Kiran dug into the estate’s operations. Vikram had recently fired a worker, Shivu, for stealing coffee beans. Shivu, now jobless, was spotted loitering near the estate days before the murder. Kiran tracked him to a shack in Madikeri, where Shivu admitted to petty theft but swore he hadn’t killed Vikram. “I hated him, but I’m no murderer,” he said, showing a bus ticket to Mangalore dated the night before the murder. Maaya crossed him off but noted the estate’s tensions ran deep.
The breakthrough came from Neha’s lab work. The sedative in Vikram’s system matched the lorazepam in Lakshmi’s vial, but a microscopic coffee ground on the machete’s handle caught Neha’s eye. It was unroasted, unlike the processed beans in the drying yard. “This came from the roasting shed,” Neha said. “Someone handled the machete there before the attack.”
Maaya and Kiran searched the shed. Behind a stack of burlap sacks, they found a bloodied rag and a half-burnt ledger. The ledger detailed illegal sales of coffee to a rival estate, signed by Raghu, the foreman. Confronted, Raghu crumbled. He’d been skimming profits for years, and Vikram had caught on. The previous night, Vikram threatened to expose him. Panicked, Raghu laced Vikram’s coffee with Lakshmi’s lorazepam, stolen from the kitchen. At dawn, he lured Vikram to the drying yard, claiming a worker issue, and struck him with the machete.

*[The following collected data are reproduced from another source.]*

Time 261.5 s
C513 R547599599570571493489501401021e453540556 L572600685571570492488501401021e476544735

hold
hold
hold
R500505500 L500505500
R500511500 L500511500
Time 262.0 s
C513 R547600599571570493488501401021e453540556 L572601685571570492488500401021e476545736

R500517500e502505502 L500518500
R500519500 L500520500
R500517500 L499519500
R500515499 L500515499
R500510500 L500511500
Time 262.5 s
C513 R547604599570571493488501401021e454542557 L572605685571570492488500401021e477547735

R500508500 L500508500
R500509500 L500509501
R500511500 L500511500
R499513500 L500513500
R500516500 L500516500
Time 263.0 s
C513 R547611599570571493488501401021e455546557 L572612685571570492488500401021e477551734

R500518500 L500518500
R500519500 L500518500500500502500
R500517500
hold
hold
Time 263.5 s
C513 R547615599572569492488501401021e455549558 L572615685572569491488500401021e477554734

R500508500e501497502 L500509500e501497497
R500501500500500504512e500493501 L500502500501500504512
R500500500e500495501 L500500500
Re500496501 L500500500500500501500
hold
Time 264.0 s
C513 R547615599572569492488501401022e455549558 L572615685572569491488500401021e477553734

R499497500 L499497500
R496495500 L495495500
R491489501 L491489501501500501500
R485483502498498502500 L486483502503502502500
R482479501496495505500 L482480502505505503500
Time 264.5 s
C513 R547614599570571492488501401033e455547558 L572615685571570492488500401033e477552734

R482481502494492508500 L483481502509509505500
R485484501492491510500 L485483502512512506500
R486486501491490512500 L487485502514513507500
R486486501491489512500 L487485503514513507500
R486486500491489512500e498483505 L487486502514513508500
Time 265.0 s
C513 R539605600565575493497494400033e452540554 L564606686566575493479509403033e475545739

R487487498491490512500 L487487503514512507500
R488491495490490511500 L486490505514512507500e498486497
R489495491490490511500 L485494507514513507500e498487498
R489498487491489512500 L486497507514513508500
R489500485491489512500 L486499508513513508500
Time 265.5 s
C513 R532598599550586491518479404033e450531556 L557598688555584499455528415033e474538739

“Lakshmi’s vial was convenient,” Raghu confessed, head bowed. “I knew it’d point to her or Arjun.” Maaya pieced it together: Raghu’s access to the kitchen, his presence in the roasting shed, and his motive tied the knots. Arjun’s debts and Lakshmi’s vial were red herrings, exploited to muddy the trail.
As Raghu was cuffed, the estate workers watched in stunned silence. Maaya gazed at the rolling hills, the coffee bushes swaying in the breeze. “Greed brews bitter ends,” she murmured. With the case closed, her team drove back to Madikeri, the mist swallowing the estate behind them.